Classify Satellites with TensorFlow
Teach a neural network to tell a weather satellite from a GPS bird.
Last reviewed: March 2026Overview
There are more than 7,000 active satellites orbiting Earth right now, and space agencies spend enormous effort cataloguing and classifying them. Machine learning—especially convolutional neural networks (CNNs)—has become one of the fastest ways to automate that cataloguing work. In this project you will build a small but real CNN that learns to distinguish between different satellite categories using publicly available imagery.

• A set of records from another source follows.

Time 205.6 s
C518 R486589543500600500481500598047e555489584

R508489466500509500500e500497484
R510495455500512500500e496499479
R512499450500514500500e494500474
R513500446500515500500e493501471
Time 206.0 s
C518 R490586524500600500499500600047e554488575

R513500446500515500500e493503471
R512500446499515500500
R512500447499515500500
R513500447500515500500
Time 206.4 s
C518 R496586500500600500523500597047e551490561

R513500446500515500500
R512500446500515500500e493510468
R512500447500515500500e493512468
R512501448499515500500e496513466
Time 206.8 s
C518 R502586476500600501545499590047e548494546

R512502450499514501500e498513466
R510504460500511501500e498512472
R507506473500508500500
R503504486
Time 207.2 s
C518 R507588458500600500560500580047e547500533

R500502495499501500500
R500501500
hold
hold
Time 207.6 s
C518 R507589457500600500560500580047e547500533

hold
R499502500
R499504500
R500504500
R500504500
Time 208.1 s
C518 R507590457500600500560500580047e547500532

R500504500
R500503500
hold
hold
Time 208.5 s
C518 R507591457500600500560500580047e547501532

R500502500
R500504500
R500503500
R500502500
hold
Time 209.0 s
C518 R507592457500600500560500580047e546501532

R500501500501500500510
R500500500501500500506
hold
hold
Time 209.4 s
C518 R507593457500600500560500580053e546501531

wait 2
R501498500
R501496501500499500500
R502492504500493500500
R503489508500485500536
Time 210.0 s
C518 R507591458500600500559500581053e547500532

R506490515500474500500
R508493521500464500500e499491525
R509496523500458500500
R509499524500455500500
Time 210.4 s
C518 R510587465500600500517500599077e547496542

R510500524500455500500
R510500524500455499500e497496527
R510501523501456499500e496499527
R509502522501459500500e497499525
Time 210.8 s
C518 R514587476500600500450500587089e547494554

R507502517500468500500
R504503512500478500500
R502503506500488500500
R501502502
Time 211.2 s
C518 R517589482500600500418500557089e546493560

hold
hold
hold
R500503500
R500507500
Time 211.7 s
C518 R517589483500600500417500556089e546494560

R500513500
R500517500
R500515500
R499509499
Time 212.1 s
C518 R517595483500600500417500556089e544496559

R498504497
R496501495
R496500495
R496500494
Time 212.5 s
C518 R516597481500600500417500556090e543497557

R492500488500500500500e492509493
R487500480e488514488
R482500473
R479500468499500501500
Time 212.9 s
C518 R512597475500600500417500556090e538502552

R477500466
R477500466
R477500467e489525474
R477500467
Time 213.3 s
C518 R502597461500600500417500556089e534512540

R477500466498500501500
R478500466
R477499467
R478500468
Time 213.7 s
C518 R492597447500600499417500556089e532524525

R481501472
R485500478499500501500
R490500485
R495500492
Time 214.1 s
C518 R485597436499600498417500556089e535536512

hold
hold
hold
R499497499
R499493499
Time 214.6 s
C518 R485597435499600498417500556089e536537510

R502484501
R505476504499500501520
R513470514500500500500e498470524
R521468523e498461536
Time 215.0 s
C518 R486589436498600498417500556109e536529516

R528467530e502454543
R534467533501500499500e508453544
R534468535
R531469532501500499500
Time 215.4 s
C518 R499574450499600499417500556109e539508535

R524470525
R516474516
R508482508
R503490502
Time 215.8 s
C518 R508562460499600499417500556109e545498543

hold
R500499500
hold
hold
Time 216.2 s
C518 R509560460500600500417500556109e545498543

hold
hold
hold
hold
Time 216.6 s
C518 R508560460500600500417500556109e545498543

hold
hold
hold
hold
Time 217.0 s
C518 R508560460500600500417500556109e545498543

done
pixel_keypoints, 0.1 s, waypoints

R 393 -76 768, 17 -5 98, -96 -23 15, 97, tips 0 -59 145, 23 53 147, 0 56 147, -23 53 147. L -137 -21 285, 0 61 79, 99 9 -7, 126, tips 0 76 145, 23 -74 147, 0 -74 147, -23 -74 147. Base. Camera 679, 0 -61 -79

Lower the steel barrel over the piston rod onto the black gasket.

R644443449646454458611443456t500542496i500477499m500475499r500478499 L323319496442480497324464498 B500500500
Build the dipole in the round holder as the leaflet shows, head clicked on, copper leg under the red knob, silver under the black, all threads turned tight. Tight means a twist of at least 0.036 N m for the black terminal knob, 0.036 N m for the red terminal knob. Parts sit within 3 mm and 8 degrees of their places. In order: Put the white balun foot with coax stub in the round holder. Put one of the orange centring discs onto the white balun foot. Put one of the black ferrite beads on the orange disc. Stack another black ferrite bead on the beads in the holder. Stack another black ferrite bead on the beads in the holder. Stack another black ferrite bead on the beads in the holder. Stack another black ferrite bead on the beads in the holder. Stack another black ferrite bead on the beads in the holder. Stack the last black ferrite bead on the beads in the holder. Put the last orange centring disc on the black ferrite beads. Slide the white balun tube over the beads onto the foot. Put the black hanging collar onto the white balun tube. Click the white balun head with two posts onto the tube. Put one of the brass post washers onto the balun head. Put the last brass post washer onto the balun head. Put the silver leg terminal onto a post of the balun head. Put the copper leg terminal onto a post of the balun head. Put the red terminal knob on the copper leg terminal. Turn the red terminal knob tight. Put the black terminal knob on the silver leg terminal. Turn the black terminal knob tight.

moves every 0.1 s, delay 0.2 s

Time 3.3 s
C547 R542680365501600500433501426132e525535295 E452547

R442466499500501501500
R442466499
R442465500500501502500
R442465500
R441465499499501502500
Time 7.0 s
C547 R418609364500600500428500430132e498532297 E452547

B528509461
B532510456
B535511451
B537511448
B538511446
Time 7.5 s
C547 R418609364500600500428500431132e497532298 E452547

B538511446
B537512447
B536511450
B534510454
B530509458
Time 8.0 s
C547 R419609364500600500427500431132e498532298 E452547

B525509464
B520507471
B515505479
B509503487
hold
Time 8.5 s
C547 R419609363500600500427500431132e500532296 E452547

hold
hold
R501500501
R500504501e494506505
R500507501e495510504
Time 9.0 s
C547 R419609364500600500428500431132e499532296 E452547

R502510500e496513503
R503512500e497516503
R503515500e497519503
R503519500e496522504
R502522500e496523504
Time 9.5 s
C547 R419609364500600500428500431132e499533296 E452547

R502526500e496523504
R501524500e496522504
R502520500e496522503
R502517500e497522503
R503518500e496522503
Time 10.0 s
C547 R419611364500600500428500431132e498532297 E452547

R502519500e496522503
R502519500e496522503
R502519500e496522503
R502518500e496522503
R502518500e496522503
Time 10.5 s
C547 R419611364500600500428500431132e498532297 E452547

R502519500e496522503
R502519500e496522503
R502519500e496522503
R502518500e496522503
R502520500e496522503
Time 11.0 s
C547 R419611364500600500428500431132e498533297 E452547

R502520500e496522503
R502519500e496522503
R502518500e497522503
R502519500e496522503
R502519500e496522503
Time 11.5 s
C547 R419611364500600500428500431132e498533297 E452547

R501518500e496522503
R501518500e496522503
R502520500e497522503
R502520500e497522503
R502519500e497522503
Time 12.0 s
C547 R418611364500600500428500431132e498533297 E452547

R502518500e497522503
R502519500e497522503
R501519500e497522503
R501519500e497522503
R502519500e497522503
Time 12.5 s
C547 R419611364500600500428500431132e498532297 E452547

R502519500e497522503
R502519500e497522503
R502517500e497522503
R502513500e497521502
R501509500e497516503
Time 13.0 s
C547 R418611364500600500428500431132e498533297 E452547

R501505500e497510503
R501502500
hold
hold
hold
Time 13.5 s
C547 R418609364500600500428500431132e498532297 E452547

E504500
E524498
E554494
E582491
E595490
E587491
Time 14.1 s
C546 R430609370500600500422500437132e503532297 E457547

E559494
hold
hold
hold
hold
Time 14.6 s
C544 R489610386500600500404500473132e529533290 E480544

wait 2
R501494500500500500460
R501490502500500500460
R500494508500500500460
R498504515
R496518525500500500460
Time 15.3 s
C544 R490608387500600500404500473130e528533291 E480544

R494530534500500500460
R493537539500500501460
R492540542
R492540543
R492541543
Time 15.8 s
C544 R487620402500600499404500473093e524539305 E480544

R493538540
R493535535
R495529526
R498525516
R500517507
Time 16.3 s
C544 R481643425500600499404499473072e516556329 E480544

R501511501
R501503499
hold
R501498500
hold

You will work through the complete ML pipeline: finding and labelling data, preprocessing images into tensors, designing a simple network architecture, training it on your laptop, and measuring how well it generalizes to images it has never seen. Along the way you will learn why layers like convolution and pooling are so effective at spotting shapes regardless of where they appear in an image.
By the end of the project you will have a working classifier you can demo, a Jupyter notebook explaining every decision, and a solid mental model of how modern aerospace companies use ML to monitor orbital traffic—a skill that is rapidly becoming core to space situational awareness work.
What You'll Learn
- ✓ Explain what a convolutional neural network does and why it suits image data.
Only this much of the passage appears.